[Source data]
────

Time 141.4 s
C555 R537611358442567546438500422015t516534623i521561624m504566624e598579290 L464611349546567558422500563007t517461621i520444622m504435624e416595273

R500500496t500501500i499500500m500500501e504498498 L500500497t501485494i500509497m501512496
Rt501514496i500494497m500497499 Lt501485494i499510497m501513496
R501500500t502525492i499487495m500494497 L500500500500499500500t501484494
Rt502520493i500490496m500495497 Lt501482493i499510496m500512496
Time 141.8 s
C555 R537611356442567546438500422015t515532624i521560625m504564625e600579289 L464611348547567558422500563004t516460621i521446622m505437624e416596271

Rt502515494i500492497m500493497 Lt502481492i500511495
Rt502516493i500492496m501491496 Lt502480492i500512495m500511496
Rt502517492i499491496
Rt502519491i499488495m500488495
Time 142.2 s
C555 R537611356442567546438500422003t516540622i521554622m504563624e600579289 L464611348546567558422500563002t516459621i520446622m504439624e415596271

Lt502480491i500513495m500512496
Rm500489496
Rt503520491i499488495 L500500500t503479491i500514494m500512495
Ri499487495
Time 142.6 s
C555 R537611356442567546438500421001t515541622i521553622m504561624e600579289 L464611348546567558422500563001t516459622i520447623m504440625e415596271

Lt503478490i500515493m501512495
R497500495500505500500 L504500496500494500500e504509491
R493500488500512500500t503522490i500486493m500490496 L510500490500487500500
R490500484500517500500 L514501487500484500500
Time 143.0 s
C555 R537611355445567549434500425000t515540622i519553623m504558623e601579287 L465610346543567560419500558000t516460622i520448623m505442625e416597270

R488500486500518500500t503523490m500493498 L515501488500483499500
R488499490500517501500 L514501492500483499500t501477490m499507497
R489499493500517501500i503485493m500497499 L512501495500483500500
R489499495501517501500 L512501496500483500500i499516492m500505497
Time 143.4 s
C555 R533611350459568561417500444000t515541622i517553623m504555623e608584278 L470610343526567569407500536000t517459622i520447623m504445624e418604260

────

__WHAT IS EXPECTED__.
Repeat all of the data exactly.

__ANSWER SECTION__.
Time 141.4 s
C555 R537611358442567546438500422015t516534623i521561624m504566624e598579290 L464611349546567558422500563007t517461621i520444622m504435624e416595273

R500500496t500501500i499500500m500500501e504498498 L500500497t501485494i500509497m501512496
Rt501514496i500494497m500497499 Lt501485494i499510497m501513496
R501500500t502525492i499487495m500494497 L500500500500499500500t501484494
Rt502520493i500490496m500495497 Lt501482493i499510496m500512496
Time 141.8 s
C555 R537611356442567546438500422015t515532624i521560625m504564625e600579289 L464611348547567558422500563004t516460621i521446622m505437624e416596271

Rt502515494i500492497m500493497 Lt502481492i500511495
Rt502516493i500492496m501491496 Lt502480492i500512495m500511496
Rt502517492i499491496
Rt502519491i499488495m500488495
Time 142.2 s
C555 R537611356442567546438500422003t516540622i521554622m504563624e600579289 L464611348546567558422500563002t516459621i520446622m504439624e415596271

Lt502480491i500513495m500512496
Rm500489496
Rt503520491i499488495 L500500500t503479491i500514494m500512495
Ri499487495
Time 142.6 s
C555 R537611356442567546438500421001t515541622i521553622m504561624e600579289 L464611348546567558422500563001t516459622i520447623m504440625e415596271

Lt503478490i500515493m501512495
R497500495500505500500 L504500496500494500500e504509491
R493500488500512500500t503522490i500486493m500490496 L510500490500487500500
R490500484500517500500 L514501487500484500500
Time 143.0 s
C555 R537611355445567549434500425000t515540622i519553623m504558623e601579287 L465610346543567560419500558000t516460622i520448623m505442625e416597270

R488500486500518500500t503523490m500493498 L515501488500483499500
R488499490500517501500 L514501492500483499500t501477490m499507497
R489499493500517501500i503485493m500497499 L512501495500483500500
R489499495501517501500 L512501496500483500500i499516492m500505497
Time 143.4 s
C555 R533611350459568561417500444000t515541622i517553623m504555623e608584278 L470610343526567569407500536000t517459622i520447623m504445624e418604260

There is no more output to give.